[llvm] [MemoryLocation] Support strided matrix loads / stores (PR #163368)
Nathan Corbyn via llvm-commits
llvm-commits at lists.llvm.org
Wed Oct 22 08:21:09 PDT 2025
https://github.com/cofibrant updated https://github.com/llvm/llvm-project/pull/163368
>From adbfde0f7be8458737f5c2dbc57377ce5537ee92 Mon Sep 17 00:00:00 2001
From: Nathan Corbyn <n_corbyn at apple.com>
Date: Wed, 22 Oct 2025 14:30:33 +0100
Subject: [PATCH 1/2] [MemoryLocation] Support strided matrix loads / stores
---
llvm/lib/Analysis/MemoryLocation.cpp | 28 +++++++++++++++++++
.../DeadStoreElimination/matrix-intrinsics.ll | 8 +-----
llvm/test/Transforms/GVN/matrix-intrinsics.ll | 12 +++-----
3 files changed, 33 insertions(+), 15 deletions(-)
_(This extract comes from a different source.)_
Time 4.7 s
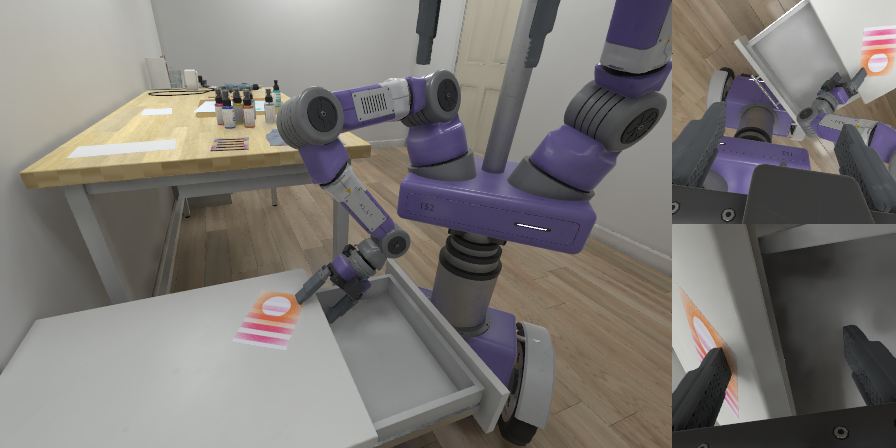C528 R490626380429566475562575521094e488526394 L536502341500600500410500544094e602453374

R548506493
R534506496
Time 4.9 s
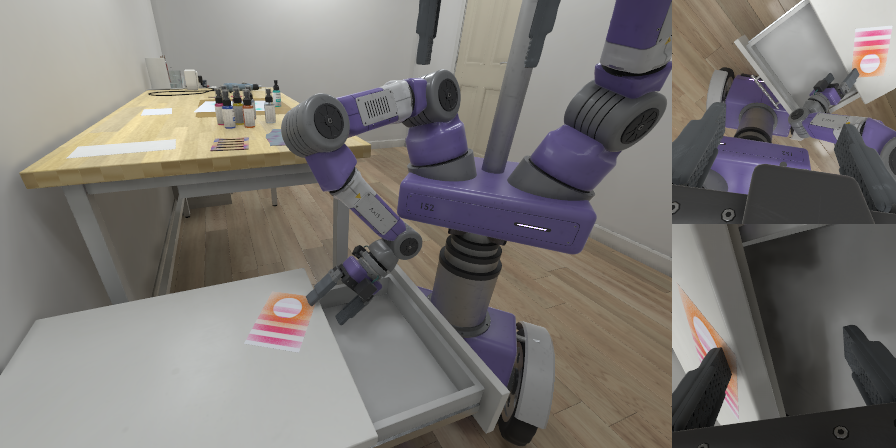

diff --git a/llvm/lib/Analysis/MemoryLocation.cpp b/llvm/lib/Analysis/MemoryLocation.cpp
index 1c5f08e13498c..947ef598c8c52 100644
--- a/llvm/lib/Analysis/MemoryLocation.cpp
+++ b/llvm/lib/Analysis/MemoryLocation.cpp
@@ -288,6 +288,34 @@ MemoryLocation MemoryLocation::getForArgument(const CallBase *Call,
LocationSize::precise(DL.getTypeStoreSize(
II->getArgOperand(1)->getType())),
AATags);
+ case Intrinsic::matrix_column_major_load:
+ case Intrinsic::matrix_column_major_store: {
+ bool IsLoad = II->getIntrinsicID() == Intrinsic::matrix_column_major_load;
+ assert(ArgIdx == (IsLoad ? 0 : 1) && "Invalid argument index");
+
+ auto *Stride = dyn_cast<ConstantInt>(II->getArgOperand(IsLoad ? 1 : 2));
+ uint64_t Rows =
+ cast<ConstantInt>(II->getArgOperand(IsLoad ? 3 : 4))->getZExtValue();
+ uint64_t Cols =
+ cast<ConstantInt>(II->getArgOperand(IsLoad ? 4 : 5))->getZExtValue();
+
+ // The stride is dynamic, so there's nothing we can say.
+ if (!Stride)
+ return MemoryLocation(Arg, LocationSize::afterPointer(), AATags);
+
+ uint64_t ConstStride = Stride->getZExtValue();
+ auto *VT = cast<VectorType>(IsLoad ? II->getType()
+ : II->getArgOperand(0)->getType());
+ assert(Cols != 0 && "Matrix cannot have 0 columns");
+ TypeSize Size = DL.getTypeStoreSize(VT->getScalarType()) *
+ (ConstStride * (Cols - 1) + Rows);
+
+ // In the unstrided case, we have a precise size, ...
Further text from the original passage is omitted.